Saturday, 23 July 2022

"We're here from the archdiocese and..."


Yesterday Cardinal Gregory of the Archdiocese of Washington outraged Catholics who love the Traditional Latin Mass by sharply curtailing the number of churches where it might be offered in his See, banning the celebration of the sacraments according to their traditional form and celebrations according to the traditional form of the Triduum and other solemnities. 

One pastoral solution for integrating the "Trads" into ordinary parish life is to educate them about the wishes of the Second Vatican Council for the liturgy and the beauties of the Ordinary Form. Another is to make "pastoral visits" to the Trads. I think these are both fantastic opportunities for Catholics who love the Traditional Latin Mass. First, any serious research into Sacrosanctum Concilium and the construction of the Ordinary Form will lead any intellectually honest pastor to understand why a number of Catholics prefer what Benedict XVI calls the Extraordinary Form. Second, the pastoral visits will give Catholics who love the TLM a chance to say, "Sit down, Father/Sister/Susan! I'll bring you a drink, and we can watch Mass of Ages together." 

My greatest fear for Americans who love the Traditional Latin Mass--apart from despair and apostasy, of course--is that they will become angry and weird. Or, if they are already angry and weird, angrier and weirder. 

I have long held that one of the great gifts of Summorum Pontificum is that it led to the arrival of wave after wave of curious young people, as well as middle-aged refugees whose patience with their parishes' liturgical experiments or sacrilege had snapped. The curious young people came without baggage and with the confidence born of a marriage between pre-1962 Catholic books and the post-1962 pastoral obsession with the Youth. Cheerful, excited, wearing new-to-them jackets or mantillas, they eventually outnumbered (or outlived) the battle-scarred ranks of the  old and cranky Trads. It cannot be underscored enough, however, that the young must be kind to and patient with the Old Guard, partly because they are their mothers and fathers in faith, and partly because without them there would have been no TLM communities for them to flock to. 

It is my practice to pray for those among my TLM community Old Guard whom I met and have gone on to their reward. Only one of them was angry and weird, but goodness knows what suffering made her choose to be that way. Meanwhile, my TLM community is flourishing and happy, and it is so not-weird that a visiting American Protestant couple made it a habit to accompany their university friends to our Mass. I chatted with them over tea.

That reminds me to make another plug for after-TLM tea. Please, my fellow lovers of the TLM, have coffee and tea hour after Mass and go to it. Critics of the TLM keep saying and writing about how terribly formal and unfriendly it is, everyone so intent on the incomprehensible stuff up front, so give newcomers the attention and smiles they think normal at church when they turn up in the tea/coffee room. Look around for those sitting there with no-one but their spouses and/or minor children to talk to, and talk to them. 

It is true that bishops can do a ton of damage, but the choice to become angry and weird lies with us alone. Remember the Whos of Whoville and how their joy converted the Grinch.
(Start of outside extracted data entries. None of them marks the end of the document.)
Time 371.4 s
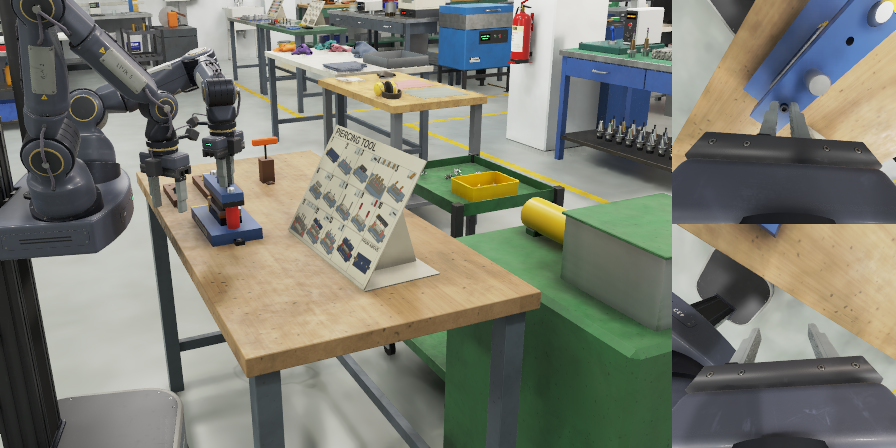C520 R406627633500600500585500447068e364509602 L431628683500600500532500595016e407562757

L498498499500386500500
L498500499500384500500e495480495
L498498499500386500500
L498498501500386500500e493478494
I can't see Wilton Gregory racing down a hill on a sled full of vestments and missals, but let me not place limits on the abilities of the Holy Spirit. 

Meanwhile, I am disappearing from the world of online English letters for some weeks, for I am going to Poland. When I was feeling particularly ground down in March, I basically put my head down on my desk and asked myself what I wanted. What I wanted was for it to be the last day of school and to have a glorious summer spread out before me, as if I were in Grade 5. 

So what I did was ask for some unpaid leave to take an intensive Polish course in Poland, given that I have been working for my employer for 5 years, which is about the length of a school year in grown-up years. It was granted, and thus my glorious summer began today. 

In case you are wondering, I will presumably go to a Polish-language Novus Ordo during the week and travel to the TLM across town for Sundays. Meanwhile, I am giving up social media cold turkey, and thus I will be even less angry and weird when I return. 


1 comment:

  1. We will miss you, but have a lovely summer!